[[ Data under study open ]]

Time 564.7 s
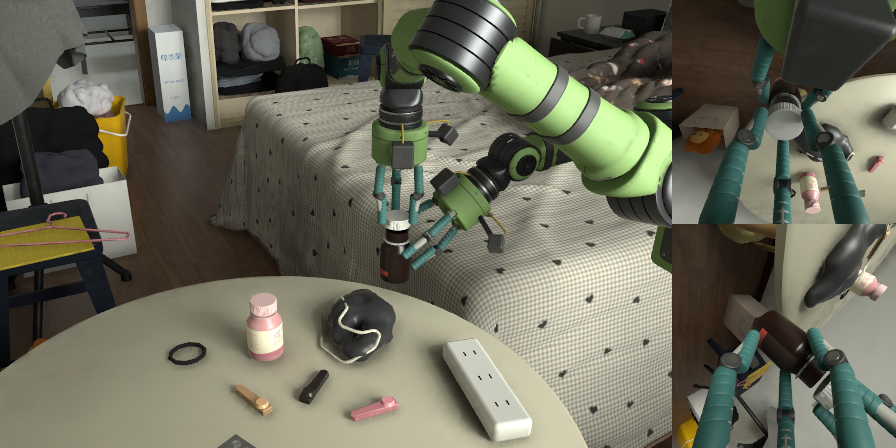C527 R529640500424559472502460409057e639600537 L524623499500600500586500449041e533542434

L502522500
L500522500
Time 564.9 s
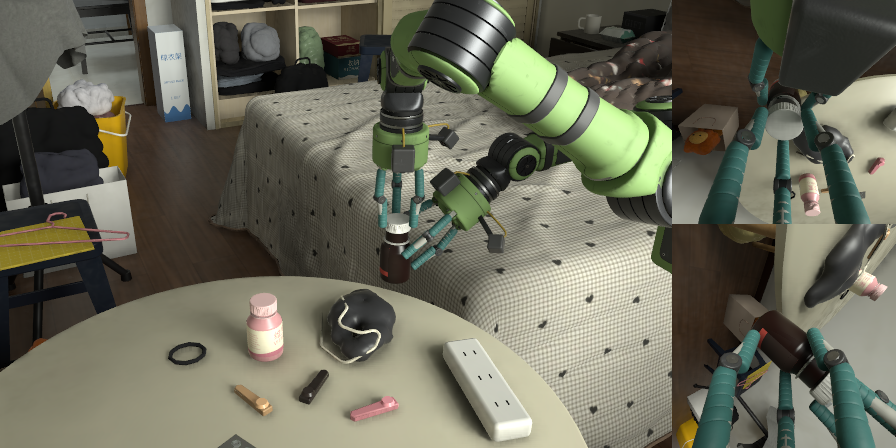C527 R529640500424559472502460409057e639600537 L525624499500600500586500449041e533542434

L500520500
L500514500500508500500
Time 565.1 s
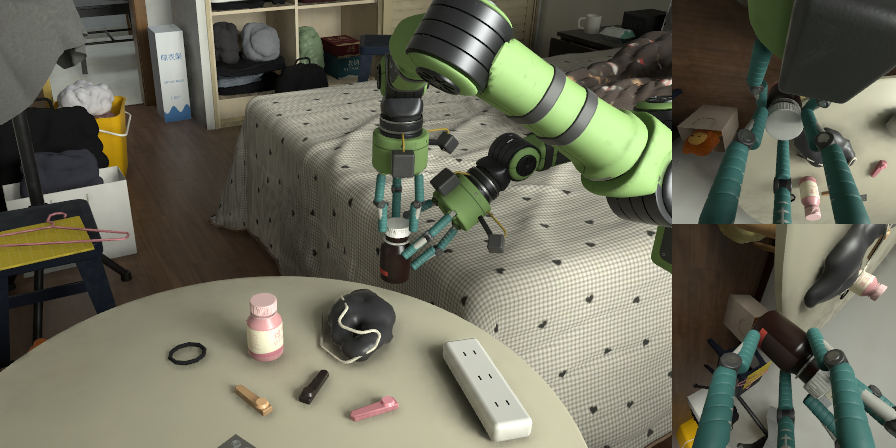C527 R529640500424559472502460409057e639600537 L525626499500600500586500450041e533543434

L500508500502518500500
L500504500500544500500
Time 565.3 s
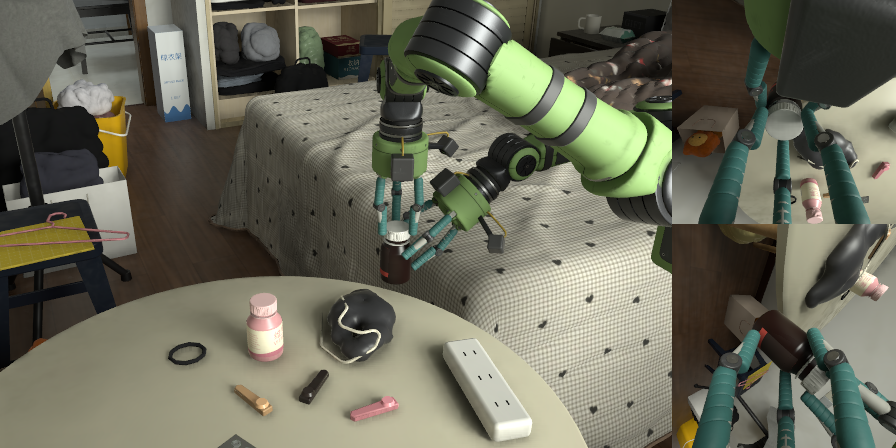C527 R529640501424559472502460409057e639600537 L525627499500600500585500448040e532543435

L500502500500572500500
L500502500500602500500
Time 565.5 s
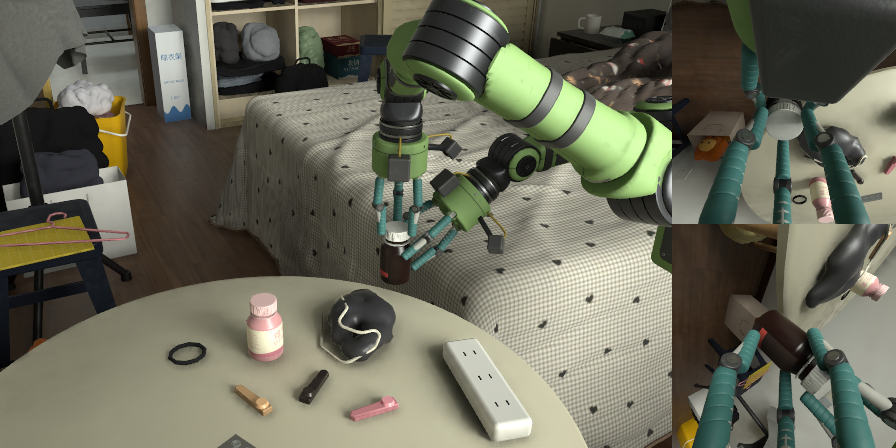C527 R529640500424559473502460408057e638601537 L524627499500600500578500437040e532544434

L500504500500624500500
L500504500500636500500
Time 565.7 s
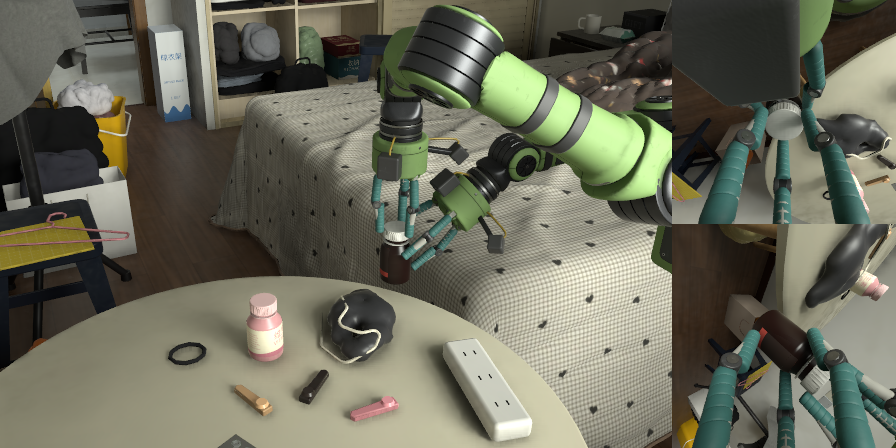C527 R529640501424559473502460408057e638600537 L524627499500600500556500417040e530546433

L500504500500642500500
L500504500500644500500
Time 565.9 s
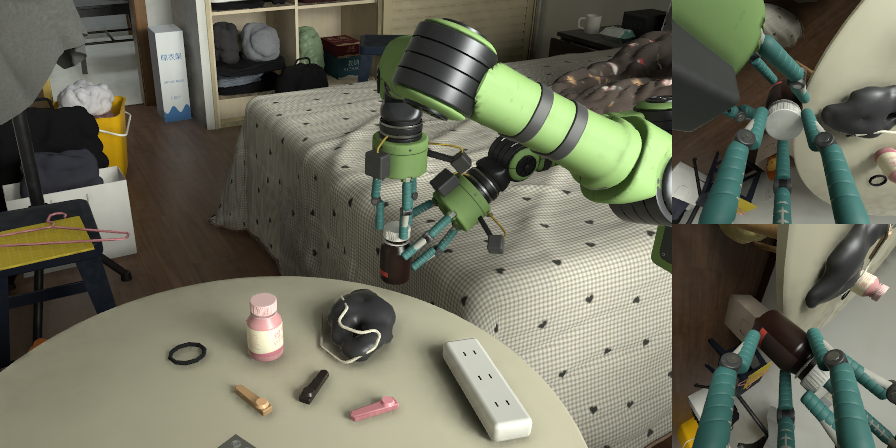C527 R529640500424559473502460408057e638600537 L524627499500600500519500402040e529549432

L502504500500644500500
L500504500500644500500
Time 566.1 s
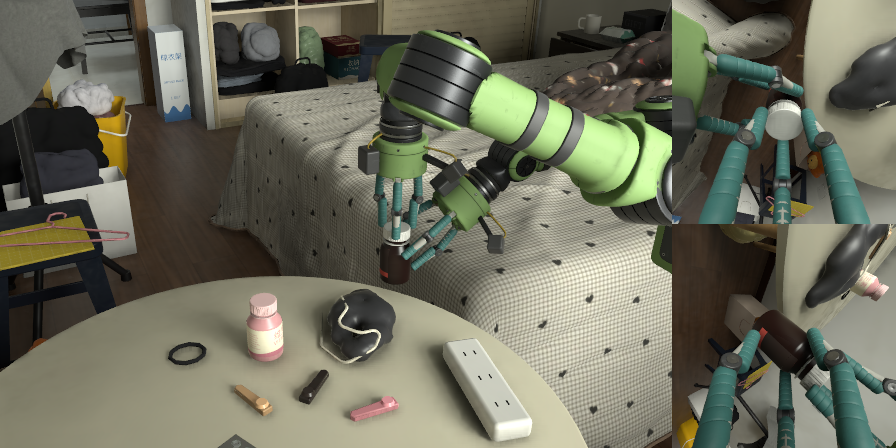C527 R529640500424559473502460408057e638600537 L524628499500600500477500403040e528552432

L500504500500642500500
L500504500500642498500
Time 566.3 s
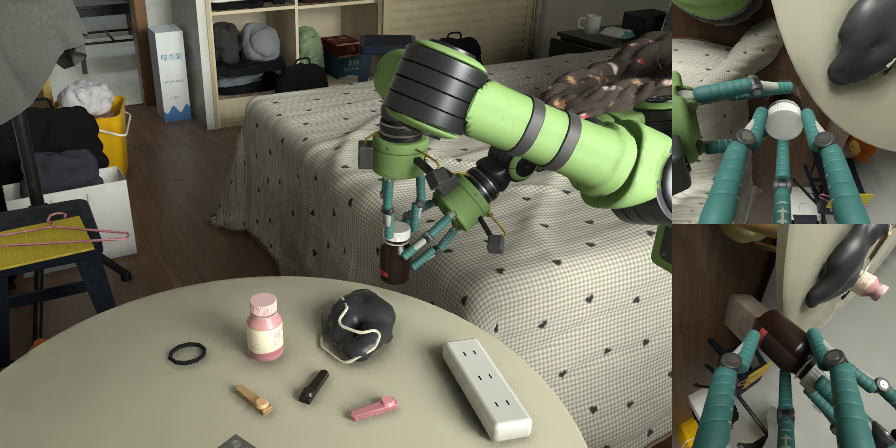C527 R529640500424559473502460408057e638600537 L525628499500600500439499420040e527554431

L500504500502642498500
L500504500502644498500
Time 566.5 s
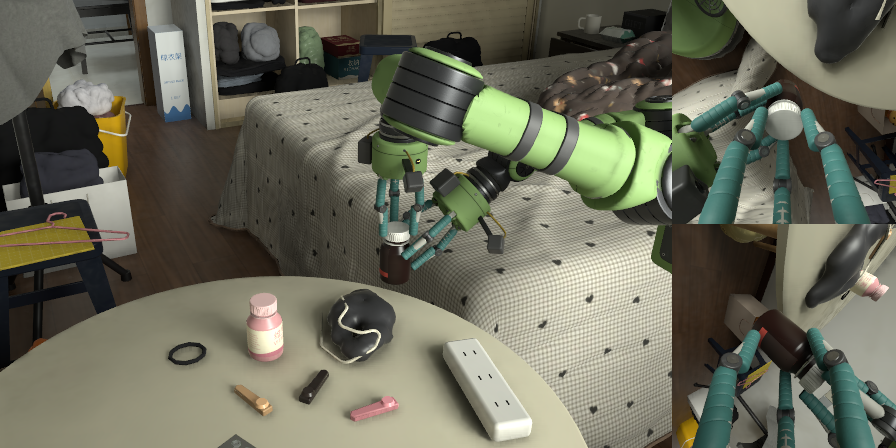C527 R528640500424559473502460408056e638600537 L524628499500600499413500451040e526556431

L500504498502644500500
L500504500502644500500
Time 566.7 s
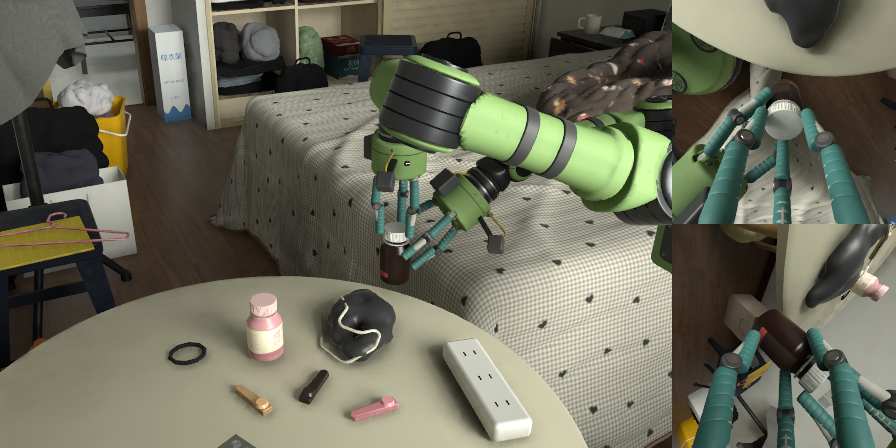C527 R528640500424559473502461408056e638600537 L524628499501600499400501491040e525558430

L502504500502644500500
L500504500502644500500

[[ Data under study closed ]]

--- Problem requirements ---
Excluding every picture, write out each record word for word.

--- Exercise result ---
Time 564.7 s
C527 R529640500424559472502460409057e639600537 L524623499500600500586500449041e533542434

L502522500
L500522500
Time 564.9 s
C527 R529640500424559472502460409057e639600537 L525624499500600500586500449041e533542434

L500520500
L500514500500508500500
Time 565.1 s
C527 R529640500424559472502460409057e639600537 L525626499500600500586500450041e533543434

L500508500502518500500
L500504500500544500500
Time 565.3 s
C527 R529640501424559472502460409057e639600537 L525627499500600500585500448040e532543435

L500502500500572500500
L500502500500602500500
Time 565.5 s
C527 R529640500424559473502460408057e638601537 L524627499500600500578500437040e532544434

L500504500500624500500
L500504500500636500500
Time 565.7 s
C527 R529640501424559473502460408057e638600537 L524627499500600500556500417040e530546433

L500504500500642500500
L500504500500644500500
Time 565.9 s
C527 R529640500424559473502460408057e638600537 L524627499500600500519500402040e529549432

L502504500500644500500
L500504500500644500500
Time 566.1 s
C527 R529640500424559473502460408057e638600537 L524628499500600500477500403040e528552432

L500504500500642500500
L500504500500642498500
Time 566.3 s
C527 R529640500424559473502460408057e638600537 L525628499500600500439499420040e527554431

L500504500502642498500
L500504500502644498500
Time 566.5 s
C527 R528640500424559473502460408056e638600537 L524628499500600499413500451040e526556431

L500504498502644500500
L500504500502644500500
Time 566.7 s
C527 R528640500424559473502461408056e638600537 L524628499501600499400501491040e525558430

L502504500502644500500
L500504500502644500500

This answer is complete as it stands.